在之前的工作中，我们展示了使用聚焦爬虫来“捕获”和描述“德国健康网络”的大量样本，我们称之为“抽样德国健康网络”（Sampled German Health Web，sGHW）。它包括德国、奥地利和瑞士这三个德语国家的与健康相关的网络内容，即国家代码顶级域名（country-code top-level domains，ccTLD）“.de”、“.at”和“.ch”。基于所抓取的数据，我们现在提供 sGHW 的一个子样本的完全自动化可读性和词汇分析，分析 sGHW 的图结构，包括其大小、内容提供者以及公共和私人利益相关者的比例。此外，我们应用潜在狄利克雷分配（Latent Dirichlet Allocation，LDA）来识别 sGHW 中的主题和主题。

方法

通过在 sGHW 的图表示上应用 PageRank 来确定重要的网站。使用 LDA 来发现顶级网站中的主题。接下来，对每个与健康相关的网页进行基于计算机的可读性和词汇分析。使用弗莱什阅读舒适度（Flesch Reading Ease，FRE）和维也纳第 4 公式（Vienna Sentence Complexity Formula，WSTF）来评估可读性。词汇是通过专门训练的支持向量机分类器来评估的。

结果

在 370 天的研究期间，共收集了 n = 14,193,743 个与健康相关的网页。生成的主机聚合网络图包含 231,733 个节点，通过 429,530 条边连接（网络直径=25；平均路径长度=6.804；平均度数=1.854；模块性=0.723）。
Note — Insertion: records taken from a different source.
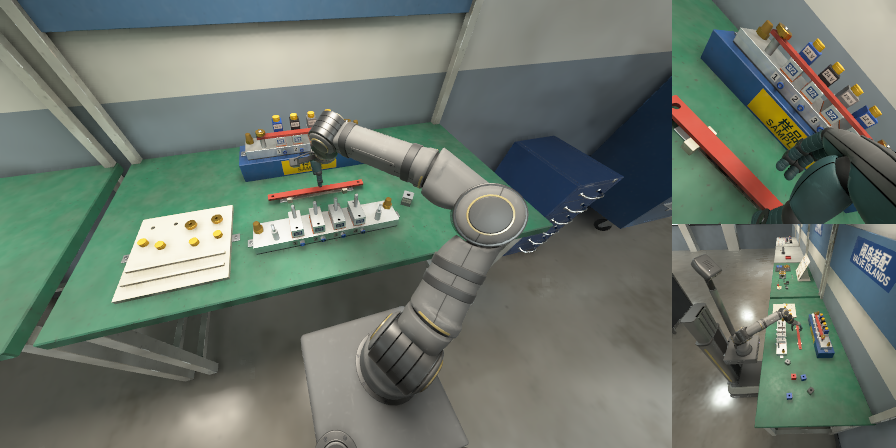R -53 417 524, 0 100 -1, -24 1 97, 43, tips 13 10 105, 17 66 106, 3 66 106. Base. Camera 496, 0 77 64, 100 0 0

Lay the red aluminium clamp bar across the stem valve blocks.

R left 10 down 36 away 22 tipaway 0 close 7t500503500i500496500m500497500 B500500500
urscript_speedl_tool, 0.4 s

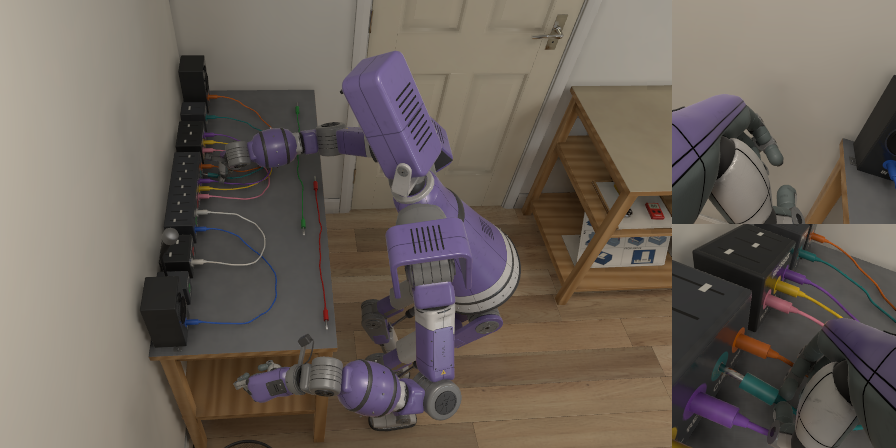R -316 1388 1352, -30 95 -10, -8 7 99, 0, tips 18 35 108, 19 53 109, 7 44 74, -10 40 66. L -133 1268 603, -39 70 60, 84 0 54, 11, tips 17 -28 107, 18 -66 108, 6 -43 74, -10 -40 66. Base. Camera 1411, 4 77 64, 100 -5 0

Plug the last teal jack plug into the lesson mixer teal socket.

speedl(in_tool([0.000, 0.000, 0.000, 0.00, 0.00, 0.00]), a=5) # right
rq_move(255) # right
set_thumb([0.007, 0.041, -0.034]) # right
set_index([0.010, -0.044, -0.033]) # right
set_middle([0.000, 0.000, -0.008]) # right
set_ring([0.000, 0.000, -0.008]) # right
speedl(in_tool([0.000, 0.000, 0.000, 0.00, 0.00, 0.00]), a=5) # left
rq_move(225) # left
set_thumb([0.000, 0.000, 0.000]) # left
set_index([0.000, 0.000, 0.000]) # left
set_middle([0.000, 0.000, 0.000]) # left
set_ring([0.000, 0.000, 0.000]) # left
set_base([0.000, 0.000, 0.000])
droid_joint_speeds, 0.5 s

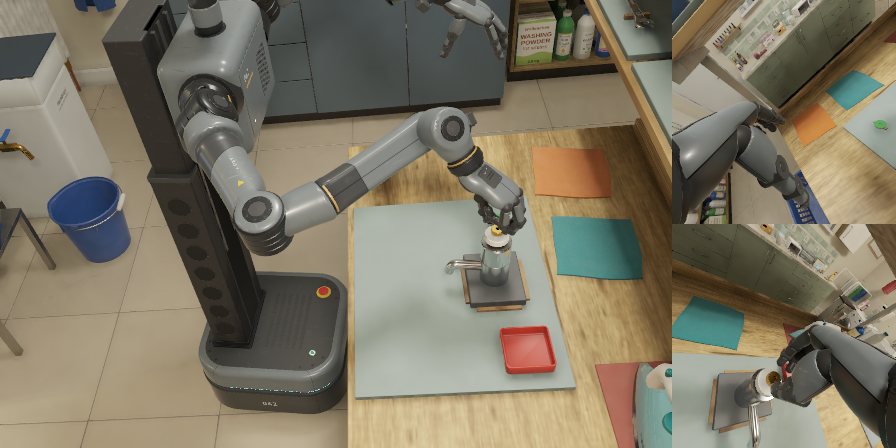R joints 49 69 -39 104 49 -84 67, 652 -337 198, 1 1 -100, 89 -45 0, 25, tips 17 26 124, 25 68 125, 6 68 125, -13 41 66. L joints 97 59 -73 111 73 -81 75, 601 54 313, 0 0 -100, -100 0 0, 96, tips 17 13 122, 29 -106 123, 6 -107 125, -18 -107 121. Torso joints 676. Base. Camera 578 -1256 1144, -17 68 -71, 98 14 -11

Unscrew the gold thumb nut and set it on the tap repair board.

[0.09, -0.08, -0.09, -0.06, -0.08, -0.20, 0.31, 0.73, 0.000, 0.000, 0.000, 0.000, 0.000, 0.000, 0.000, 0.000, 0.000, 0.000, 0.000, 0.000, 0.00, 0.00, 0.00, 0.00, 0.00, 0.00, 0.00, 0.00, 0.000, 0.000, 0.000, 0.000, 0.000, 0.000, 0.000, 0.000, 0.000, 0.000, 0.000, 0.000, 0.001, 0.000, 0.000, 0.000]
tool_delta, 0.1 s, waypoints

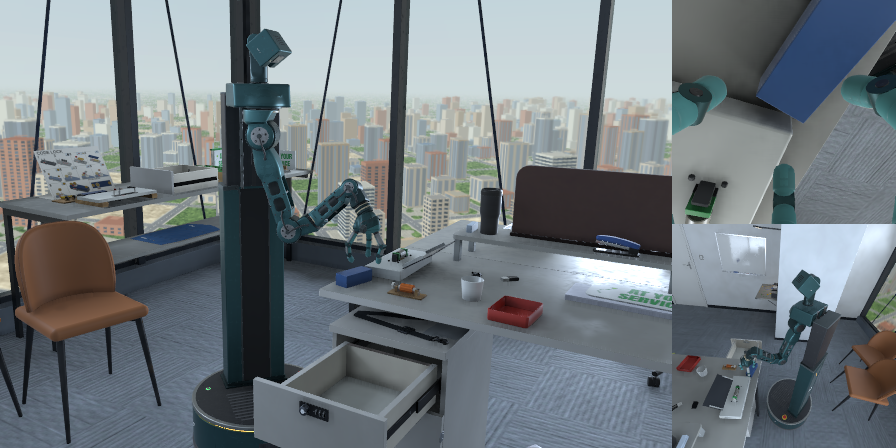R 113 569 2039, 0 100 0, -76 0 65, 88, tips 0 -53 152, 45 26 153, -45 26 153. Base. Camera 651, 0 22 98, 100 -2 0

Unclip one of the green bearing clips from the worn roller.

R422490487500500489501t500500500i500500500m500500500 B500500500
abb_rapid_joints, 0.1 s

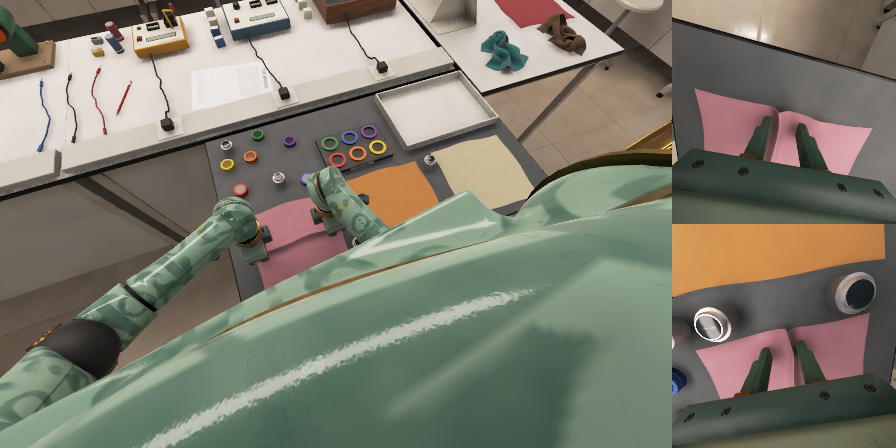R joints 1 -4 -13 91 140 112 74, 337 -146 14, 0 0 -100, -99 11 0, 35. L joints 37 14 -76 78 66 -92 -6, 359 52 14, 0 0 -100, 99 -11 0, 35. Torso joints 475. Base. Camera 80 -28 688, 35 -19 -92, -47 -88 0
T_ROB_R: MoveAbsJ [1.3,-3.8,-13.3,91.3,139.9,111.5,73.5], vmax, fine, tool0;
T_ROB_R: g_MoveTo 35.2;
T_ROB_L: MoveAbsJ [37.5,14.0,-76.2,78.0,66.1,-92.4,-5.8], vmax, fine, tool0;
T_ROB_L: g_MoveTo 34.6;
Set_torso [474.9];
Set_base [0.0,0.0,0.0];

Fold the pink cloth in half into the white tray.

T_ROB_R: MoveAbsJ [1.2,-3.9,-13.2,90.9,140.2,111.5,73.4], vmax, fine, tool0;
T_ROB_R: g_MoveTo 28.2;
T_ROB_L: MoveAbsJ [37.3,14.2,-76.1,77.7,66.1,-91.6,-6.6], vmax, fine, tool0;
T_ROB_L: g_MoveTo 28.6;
在 3000 个排名最高的网页中（根据 PageRank 排名，每个 ccTLD 有 1000 个网页），18.50%（555/3000）属于政府或公共机构的网站，18.03%（541/3000）属于非营利组织，54.03%（1621/3000）属于私人组织，4.07%（122/3000）属于新闻机构，3.87%（116/3000）属于制药公司，0.90%（27/3000）属于私人博客，0.60%（18/3000）属于其他类型的网站。LDA 确定了 50 个主题，我们将其分为 11 个主题：“研究与科学”、“疾病与伤害”、“国家”、“医疗结构”、“饮食与食物”、“医学专业”、“经济”、“食品生产”、“健康沟通”、“家庭”和“其他”。最常见的主题是“研究与科学”和“疾病与伤害”，分别占所有 ccTLD 和提供商类型的所有主题的 21.04%和 17.92%。我们的可读性分析表明，收集的大多数网站结构复杂或非常难以阅读：84.63%（2539/3000）的 WSTF≥12，89.70%（2691/3000）的 FRE≤49。此外，我们的词汇分析表明，44.00%（1320/3000）的网站使用的词汇非常适合非专业人士。